As representações do mal, presentes no filme Caso 39, invertem esta mensagem cristã. Nele, o mal nasceu e reside no corpo de uma criança. É um demônio em crescimento! Situação que cai perfeitamente em algumas pestinhas.

Ao longo da narrativa, talvez os momentos mais interessantes sejam aqueles em que vemos o medo sentido pelos adultos frente à pequenina menina de cabelos pretos e tez pálida como a de um defunto (sem falar nos olhos negros). A "pegada" do diretor relaciona-se, em alguma medida, à sua trajetória de vida: foi criado em um ambiente cristão ortodoxo. Aliás, o nome recebido de seus pais nos dá uma pista dos valores de sua família: Cristiano/Cristão.




Neste ponto, percebemos que o filme é sintoma de uma característica presente em nossa atualidade: a dificuldade dos pais em impor limites aos filhos. Esse sinal dos tempos marca a construção do sentido e do lugar do medo no discurso do filme. Certamente, a película dialoga com os impasses da educação familiar durante a infância, em nossos dias presentes. Quem já presenciou um happening satânico e infantil em um espaço público? O que chamamos de "birra" (ah seu menino birrento!). Estas cenas são tão constrangedoras para quem assiste quanto, imagino, para os pais. Uma criança caída ao chão em prantos e gritos é a visão do inferno! Muitos pais, acredito, sentem-se impedidos pelo olhar público a fazer qualquer correção no comportamento do infante. Quanto não seria útil um belo tapa na bunda birrenta!

Quanto a isto, vejam a fala do diretor, em entrevista ao Jornal do Brasil:
– Vejo a história dessa criança maligna como uma metáfora para a paternidade moderna. Os pais acreditam que querem o melhor para os seus filhos, não importa a que geração pertençam. Há 50 anos, os filhos que saiam da linha, muitas vezes, eram punidos com violência, até em público, e ninguém podia interferir. Hoje em dia, todos vigiam o comportamento dos pais em relação aos filhos, inclusive o Estado. O que pode ser uma coisa boa, contanto que não se cometa excessos. Há muitos livros sobre como criar um filho, as pessoas temem estar fazendo algo errado – compara o diretor, que sente o problema na pele. – Tenho três filhos, virei pai muito jovem, o primogênito já tem 10 anos, e me identifico muito com a questão.

Guardada milhas de distência, lembramos de outro filme com muitos mais predicativos do que este.

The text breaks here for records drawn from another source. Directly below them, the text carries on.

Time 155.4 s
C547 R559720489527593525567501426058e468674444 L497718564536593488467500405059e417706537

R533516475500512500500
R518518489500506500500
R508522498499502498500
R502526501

Trata-se do ótimo "Deixe ela Entrar". É uma belo filme: complexo, bem realizado, que faz a mesma associação infância e malignidade, com muito mais qualidades.

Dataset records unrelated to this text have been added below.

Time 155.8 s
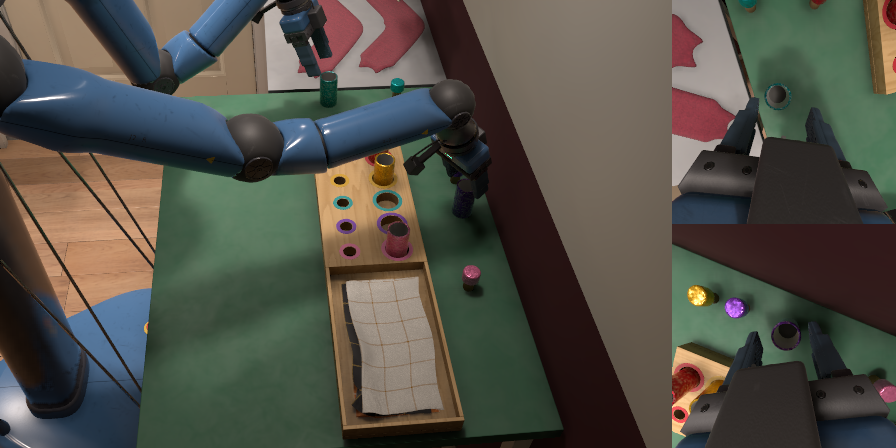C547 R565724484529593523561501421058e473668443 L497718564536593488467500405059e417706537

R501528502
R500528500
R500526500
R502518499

No Caso 39, o destaque, além da atuação carismática, mas sem novidades da atriz Reneé Zellwegger, é a presença da mirim Jodelle Fernand (que interpretou uma jovem vampira no novo "Eclipse").

Mas o final óbvio (claro, o bem triunfa sobre o mal!) é literalmente um banho de água fria (também) em quem assiste.

vejam o trailer:


A edição do trailer, para assegurar o suspense que acompanha a primeira metade do filme, não dá a perceber quem é o monstro. Talvez, um exercício interessante seja, após o final do filme, re-assistir o começo, buscando identificar as fragilidades da narrativa. Este é um típico filme de reviravolta na narrativa. Exemplos clássicos são Os outros e Sexto Sentido. No Caso 39, quem parecia vítima no início, torna-se o algoz mor. Em prol da garantia do clima de suspense presente no início de narrativas deste tipo, muitos diretores forçam um pouco a barra, desrespeitando a inteligência do expectador. O que você sentiu?